Lição 4 Jesus/Yeshua e a Torah no Sermão da Montanha


Shabbat à Tarde

Verso para Memorizar:

“Não pensem que vim abolir a Torah ou os Profetas. Não vim abolir, mas completar. Sim, é verdade! Digo a vocês: até que os céus e a terra passem, nem mesmo um yud ou um traço da Torah passará – não até que todas as coisas que precisam acontecer tenham ocorrido.” Mattityahu/Mateus 5:17 e 18, Bíblia Judaica Completa – BJC.

(Yeshua, diminutivo de Yehoshua, que significa o ‘Eterno’ salvará. O mesmo nome foi transcrito, ao mesmo tempo, como Josué, sucessor de Moshe (Moisés), e como Jesus. Como os chiados e os guturais não existem em grego, Yeshua tornou-se, Iesou, de onde deriva Jesus. Fonte: André Chouraqui, Imago)

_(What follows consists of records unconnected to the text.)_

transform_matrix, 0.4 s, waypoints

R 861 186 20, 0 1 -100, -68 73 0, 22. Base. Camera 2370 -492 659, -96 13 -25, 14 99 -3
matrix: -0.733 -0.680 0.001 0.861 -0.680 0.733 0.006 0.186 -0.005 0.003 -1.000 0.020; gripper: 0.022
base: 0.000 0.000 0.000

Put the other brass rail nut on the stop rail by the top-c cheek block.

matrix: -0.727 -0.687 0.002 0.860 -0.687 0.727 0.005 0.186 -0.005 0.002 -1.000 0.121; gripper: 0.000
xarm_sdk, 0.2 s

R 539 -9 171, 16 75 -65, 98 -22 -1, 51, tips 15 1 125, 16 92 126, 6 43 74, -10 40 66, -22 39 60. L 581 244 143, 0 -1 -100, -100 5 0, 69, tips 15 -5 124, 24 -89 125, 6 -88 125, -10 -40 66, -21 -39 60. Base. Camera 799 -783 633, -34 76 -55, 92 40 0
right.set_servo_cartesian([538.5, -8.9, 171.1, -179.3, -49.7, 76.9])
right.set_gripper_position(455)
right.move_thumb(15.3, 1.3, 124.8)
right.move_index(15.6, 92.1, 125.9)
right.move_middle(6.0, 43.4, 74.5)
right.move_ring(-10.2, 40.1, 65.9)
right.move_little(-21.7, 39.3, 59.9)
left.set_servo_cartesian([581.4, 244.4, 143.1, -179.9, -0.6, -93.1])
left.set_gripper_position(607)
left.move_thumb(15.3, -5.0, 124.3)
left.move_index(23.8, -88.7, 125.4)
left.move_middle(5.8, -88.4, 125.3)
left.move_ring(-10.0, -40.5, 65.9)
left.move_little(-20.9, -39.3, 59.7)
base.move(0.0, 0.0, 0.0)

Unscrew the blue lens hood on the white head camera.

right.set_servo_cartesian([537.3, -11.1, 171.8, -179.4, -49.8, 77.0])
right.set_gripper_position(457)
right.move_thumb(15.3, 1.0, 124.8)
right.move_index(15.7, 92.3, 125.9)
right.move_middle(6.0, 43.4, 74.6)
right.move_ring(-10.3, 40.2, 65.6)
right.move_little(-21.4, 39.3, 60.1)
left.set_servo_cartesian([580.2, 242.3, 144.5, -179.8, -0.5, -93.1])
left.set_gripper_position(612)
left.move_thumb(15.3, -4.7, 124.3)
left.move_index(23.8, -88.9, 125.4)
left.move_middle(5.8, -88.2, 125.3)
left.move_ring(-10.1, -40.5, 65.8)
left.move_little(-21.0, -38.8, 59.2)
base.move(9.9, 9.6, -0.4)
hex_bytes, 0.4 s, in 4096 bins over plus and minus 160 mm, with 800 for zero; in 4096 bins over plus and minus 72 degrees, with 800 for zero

QUANDO SE PENSA NO SERMÃO DA MONTANHA, automaticamente se pensa nas “bem-aventuranças” (Mt 5:01 e 12). No entanto, o Sermão da Montanha abrange três capítulos, que foram divididos em quatro seções. As “bem-aventuranças” constituem apenas a primeira seção. Na segunda seção, Yeshua/Jesus compara os crentes à luz e ao sal (Mt05:13-16) na terceira, Mattityahu/Mateus 5:17-48, Yeshua/Jesus nos dá uma nova e mais profunda perspectiva sobre a Torah. A quarta seção é a mais longa, Mat. 06:01 a 07:23, na qual Jesus apresenta um claro ensino sobre o comportamento do crente. O Sermão da Montanha termina com a parábola dos dois construtores, um sábio e outro tolo (Mt 07:24-27), que enfatiza a importância da obediência ao D’us nos chama a fazer.
Nesta semana, examinaremos a terceira seção, Mattityahu/Mateus 05:17-48. (a qual os estudiosos chamam de antíteses (opostos), casos em que fortes contrastes são apresentados), para descobrir o que ela nos ensina sobre a Torah.

Jesus e os discipulos
Domingo

Nem um yud ou um traço da Torah (Mat. 05:17-20)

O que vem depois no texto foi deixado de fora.